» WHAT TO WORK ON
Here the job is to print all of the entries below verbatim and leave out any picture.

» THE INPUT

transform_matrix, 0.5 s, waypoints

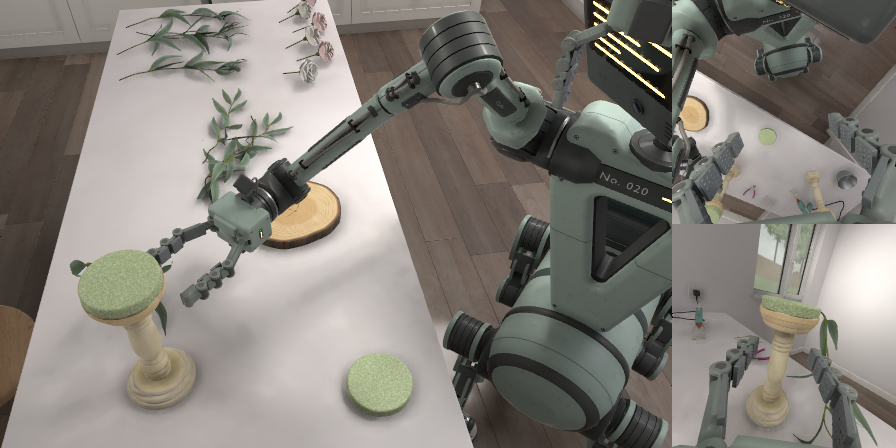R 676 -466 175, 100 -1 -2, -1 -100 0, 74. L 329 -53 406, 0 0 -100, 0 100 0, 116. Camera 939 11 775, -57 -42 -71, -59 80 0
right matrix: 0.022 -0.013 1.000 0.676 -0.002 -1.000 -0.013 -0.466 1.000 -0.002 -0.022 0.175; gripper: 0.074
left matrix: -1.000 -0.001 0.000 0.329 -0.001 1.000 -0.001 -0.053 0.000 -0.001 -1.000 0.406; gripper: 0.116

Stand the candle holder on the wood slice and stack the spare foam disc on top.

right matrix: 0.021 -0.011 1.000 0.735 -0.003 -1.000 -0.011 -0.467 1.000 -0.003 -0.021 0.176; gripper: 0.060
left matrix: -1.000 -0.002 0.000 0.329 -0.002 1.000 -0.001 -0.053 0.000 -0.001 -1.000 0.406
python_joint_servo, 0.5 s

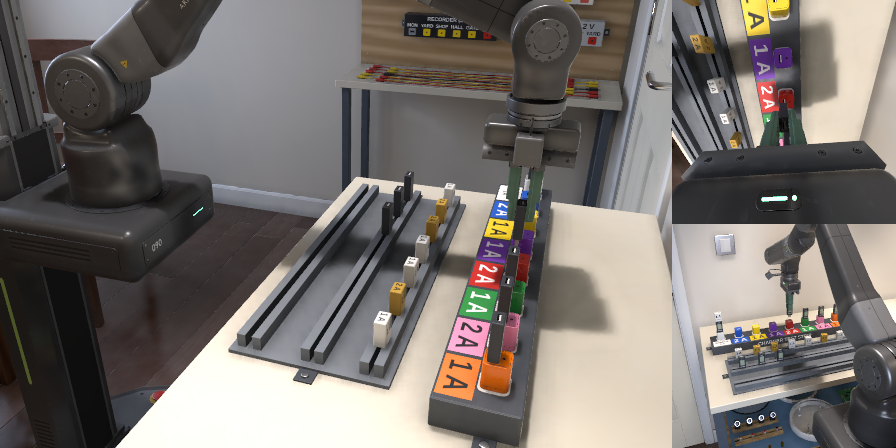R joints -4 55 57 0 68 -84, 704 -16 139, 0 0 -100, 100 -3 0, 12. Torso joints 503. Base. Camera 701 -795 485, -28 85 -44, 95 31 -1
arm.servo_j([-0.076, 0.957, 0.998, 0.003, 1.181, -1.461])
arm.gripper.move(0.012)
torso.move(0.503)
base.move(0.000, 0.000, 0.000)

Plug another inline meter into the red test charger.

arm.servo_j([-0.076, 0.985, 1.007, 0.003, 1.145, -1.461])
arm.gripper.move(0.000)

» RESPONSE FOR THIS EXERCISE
transform_matrix, 0.5 s, waypoints

R 676 -466 175, 100 -1 -2, -1 -100 0, 74. L 329 -53 406, 0 0 -100, 0 100 0, 116. Camera 939 11 775, -57 -42 -71, -59 80 0
right matrix: 0.022 -0.013 1.000 0.676 -0.002 -1.000 -0.013 -0.466 1.000 -0.002 -0.022 0.175; gripper: 0.074
left matrix: -1.000 -0.001 0.000 0.329 -0.001 1.000 -0.001 -0.053 0.000 -0.001 -1.000 0.406; gripper: 0.116

Stand the candle holder on the wood slice and stack the spare foam disc on top.

right matrix: 0.021 -0.011 1.000 0.735 -0.003 -1.000 -0.011 -0.467 1.000 -0.003 -0.021 0.176; gripper: 0.060
left matrix: -1.000 -0.002 0.000 0.329 -0.002 1.000 -0.001 -0.053 0.000 -0.001 -1.000 0.406
python_joint_servo, 0.5 s

R joints -4 55 57 0 68 -84, 704 -16 139, 0 0 -100, 100 -3 0, 12. Torso joints 503. Base. Camera 701 -795 485, -28 85 -44, 95 31 -1
arm.servo_j([-0.076, 0.957, 0.998, 0.003, 1.181, -1.461])
arm.gripper.move(0.012)
torso.move(0.503)
base.move(0.000, 0.000, 0.000)

Plug another inline meter into the red test charger.

arm.servo_j([-0.076, 0.985, 1.007, 0.003, 1.145, -1.461])
arm.gripper.move(0.000)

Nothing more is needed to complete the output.